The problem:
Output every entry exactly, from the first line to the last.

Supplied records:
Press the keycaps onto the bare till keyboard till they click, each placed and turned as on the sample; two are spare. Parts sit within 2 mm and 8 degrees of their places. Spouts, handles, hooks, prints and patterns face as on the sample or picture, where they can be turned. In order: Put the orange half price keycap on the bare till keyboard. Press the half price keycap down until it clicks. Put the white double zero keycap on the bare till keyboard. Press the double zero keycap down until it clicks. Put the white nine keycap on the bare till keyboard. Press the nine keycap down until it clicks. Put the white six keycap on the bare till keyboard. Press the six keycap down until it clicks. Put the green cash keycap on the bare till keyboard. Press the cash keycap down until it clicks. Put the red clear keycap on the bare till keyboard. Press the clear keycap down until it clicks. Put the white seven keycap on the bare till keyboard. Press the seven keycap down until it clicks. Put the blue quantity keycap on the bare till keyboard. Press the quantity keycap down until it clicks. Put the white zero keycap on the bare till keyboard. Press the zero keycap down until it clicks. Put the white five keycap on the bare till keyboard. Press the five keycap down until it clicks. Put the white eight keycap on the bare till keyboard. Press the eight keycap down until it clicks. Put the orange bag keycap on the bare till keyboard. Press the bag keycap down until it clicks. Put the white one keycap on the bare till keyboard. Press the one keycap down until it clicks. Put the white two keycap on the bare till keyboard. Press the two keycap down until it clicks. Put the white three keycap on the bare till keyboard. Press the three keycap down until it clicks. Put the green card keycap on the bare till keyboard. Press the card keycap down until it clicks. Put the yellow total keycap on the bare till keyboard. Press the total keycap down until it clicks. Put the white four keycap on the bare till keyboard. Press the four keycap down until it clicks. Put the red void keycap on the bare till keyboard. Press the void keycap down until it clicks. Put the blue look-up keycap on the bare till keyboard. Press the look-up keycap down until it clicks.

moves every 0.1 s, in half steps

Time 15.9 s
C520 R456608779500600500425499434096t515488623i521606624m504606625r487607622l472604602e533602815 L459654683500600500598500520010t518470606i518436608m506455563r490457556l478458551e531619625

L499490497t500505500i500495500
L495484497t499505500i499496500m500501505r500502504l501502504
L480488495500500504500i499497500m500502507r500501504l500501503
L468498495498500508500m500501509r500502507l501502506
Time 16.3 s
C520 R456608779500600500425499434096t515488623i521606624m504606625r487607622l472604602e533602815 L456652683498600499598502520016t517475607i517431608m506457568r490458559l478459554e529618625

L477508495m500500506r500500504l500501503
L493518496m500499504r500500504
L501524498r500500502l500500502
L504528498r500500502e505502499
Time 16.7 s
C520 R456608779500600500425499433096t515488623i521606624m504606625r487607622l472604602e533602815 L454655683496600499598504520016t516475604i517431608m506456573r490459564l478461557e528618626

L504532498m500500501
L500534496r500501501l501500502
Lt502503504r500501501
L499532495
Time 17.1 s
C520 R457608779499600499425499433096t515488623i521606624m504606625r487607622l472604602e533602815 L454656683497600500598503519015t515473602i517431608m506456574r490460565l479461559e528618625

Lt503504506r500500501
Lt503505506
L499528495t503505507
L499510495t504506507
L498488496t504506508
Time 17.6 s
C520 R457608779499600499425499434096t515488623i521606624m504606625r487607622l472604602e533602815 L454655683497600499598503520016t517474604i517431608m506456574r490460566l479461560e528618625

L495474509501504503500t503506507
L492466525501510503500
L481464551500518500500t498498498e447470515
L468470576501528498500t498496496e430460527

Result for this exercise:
Press the keycaps onto the bare till keyboard till they click, each placed and turned as on the sample; two are spare. Parts sit within 2 mm and 8 degrees of their places. Spouts, handles, hooks, prints and patterns face as on the sample or picture, where they can be turned. In order: Put the orange half price keycap on the bare till keyboard. Press the half price keycap down until it clicks. Put the white double zero keycap on the bare till keyboard. Press the double zero keycap down until it clicks. Put the white nine keycap on the bare till keyboard. Press the nine keycap down until it clicks. Put the white six keycap on the bare till keyboard. Press the six keycap down until it clicks. Put the green cash keycap on the bare till keyboard. Press the cash keycap down until it clicks. Put the red clear keycap on the bare till keyboard. Press the clear keycap down until it clicks. Put the white seven keycap on the bare till keyboard. Press the seven keycap down until it clicks. Put the blue quantity keycap on the bare till keyboard. Press the quantity keycap down until it clicks. Put the white zero keycap on the bare till keyboard. Press the zero keycap down until it clicks. Put the white five keycap on the bare till keyboard. Press the five keycap down until it clicks. Put the white eight keycap on the bare till keyboard. Press the eight keycap down until it clicks. Put the orange bag keycap on the bare till keyboard. Press the bag keycap down until it clicks. Put the white one keycap on the bare till keyboard. Press the one keycap down until it clicks. Put the white two keycap on the bare till keyboard. Press the two keycap down until it clicks. Put the white three keycap on the bare till keyboard. Press the three keycap down until it clicks. Put the green card keycap on the bare till keyboard. Press the card keycap down until it clicks. Put the yellow total keycap on the bare till keyboard. Press the total keycap down until it clicks. Put the white four keycap on the bare till keyboard. Press the four keycap down until it clicks. Put the red void keycap on the bare till keyboard. Press the void keycap down until it clicks. Put the blue look-up keycap on the bare till keyboard. Press the look-up keycap down until it clicks.

moves every 0.1 s, in half steps

Time 15.9 s
C520 R456608779500600500425499434096t515488623i521606624m504606625r487607622l472604602e533602815 L459654683500600500598500520010t518470606i518436608m506455563r490457556l478458551e531619625

L499490497t500505500i500495500
L495484497t499505500i499496500m500501505r500502504l501502504
L480488495500500504500i499497500m500502507r500501504l500501503
L468498495498500508500m500501509r500502507l501502506
Time 16.3 s
C520 R456608779500600500425499434096t515488623i521606624m504606625r487607622l472604602e533602815 L456652683498600499598502520016t517475607i517431608m506457568r490458559l478459554e529618625

L477508495m500500506r500500504l500501503
L493518496m500499504r500500504
L501524498r500500502l500500502
L504528498r500500502e505502499
Time 16.7 s
C520 R456608779500600500425499433096t515488623i521606624m504606625r487607622l472604602e533602815 L454655683496600499598504520016t516475604i517431608m506456573r490459564l478461557e528618626

L504532498m500500501
L500534496r500501501l501500502
Lt502503504r500501501
L499532495
Time 17.1 s
C520 R457608779499600499425499433096t515488623i521606624m504606625r487607622l472604602e533602815 L454656683497600500598503519015t515473602i517431608m506456574r490460565l479461559e528618625

Lt503504506r500500501
Lt503505506
L499528495t503505507
L499510495t504506507
L498488496t504506508
Time 17.6 s
C520 R457608779499600499425499434096t515488623i521606624m504606625r487607622l472604602e533602815 L454655683497600499598503520016t517474604i517431608m506456574r490460566l479461560e528618625

L495474509501504503500t503506507
L492466525501510503500
L481464551500518500500t498498498e447470515
L468470576501528498500t498496496e430460527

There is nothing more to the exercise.